Two years after SPAC listings hit an all-time high, many blank-check companies that launched during that peak are now facing a make-or-break year.

SPACs were one of the hottest market trends in 2020 and 2021, but investors' enthusiasm for these listings slumped last year amid the downturn in the public markets.

Under SEC rules, blank-check companies usually have just two years to merge with a target company after listing, although it can be extended to three. If the deadline is missed, the rules require the SPAC to be liquidated.

Many deadlines are coming up this year for those that listed in 2021, but with volatility persisting in the public markets, acquisitions will be harder to come by.
 
 


A total of 791 blank-check companies listed in 2021, according to PitchBook data, but since the beginning of that year, there have only been 467 acquisitions. What's more, the majority of those acquisitions were completed in 2021 itself, meaning some of them were targets of previous SPAC cohorts.

Hundreds of blank-check companies are currently in the market for a merger so competition will be fierce for quality targets, which may not even want to brave the public arena. Rising interest rates, inflation and geopolitical concerns still persist in 2023, making listings a less attractive choice than staying private.

Additionally, SPACs that have managed a business combination have been hit hard by the downturn, which could act as another deterrent for potential targets. PitchBook's DeSPAC Index—which tracks the public performance of deSPAC combinations after the mergers have been completed—is down 78.4% since March 2021.

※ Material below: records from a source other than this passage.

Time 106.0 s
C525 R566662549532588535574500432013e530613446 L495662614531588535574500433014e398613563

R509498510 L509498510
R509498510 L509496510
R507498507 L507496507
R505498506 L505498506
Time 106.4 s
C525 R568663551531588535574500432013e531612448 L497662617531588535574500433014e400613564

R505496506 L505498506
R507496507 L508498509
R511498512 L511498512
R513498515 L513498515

SPAC liquidations have already been on the rise in the last few months. From December to the end of January, 100 have shut down, according to SPAC Research. Examples include Bob Diamond's Concord Acquisition Corp., which announced in December that it was liquidating after failing to close its $9 billion deal with cryptocurrency operator Circle. Earlier in the year, "SPAC King" Chamath Palihapitiya shuttered two of his blank-check companies after failing to find deals.

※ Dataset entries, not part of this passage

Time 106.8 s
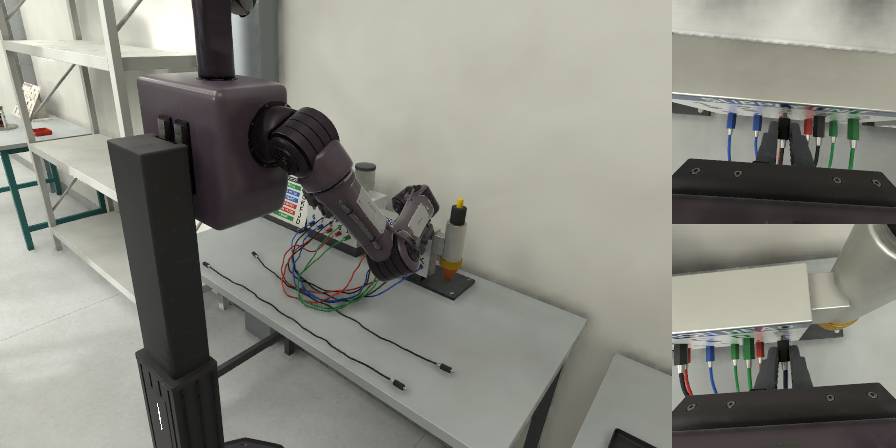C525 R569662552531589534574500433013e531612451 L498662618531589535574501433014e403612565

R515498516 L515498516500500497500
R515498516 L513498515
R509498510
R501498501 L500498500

The picture is looking less than rosy for SPACs in the market, and many will have to return capital to their investors, who not only will have missed out on potential profits but will have also lost money on operating costs.

But while certainly more challenging, some have not yet given up on blank-check companies just yet. In January, it was reported that Hambro Perks Acquisition is in talks to merge with drug developer Istesso, while healthtech company Allurion agreed to merge with Compute Health Acquisition Corp. earlier this month.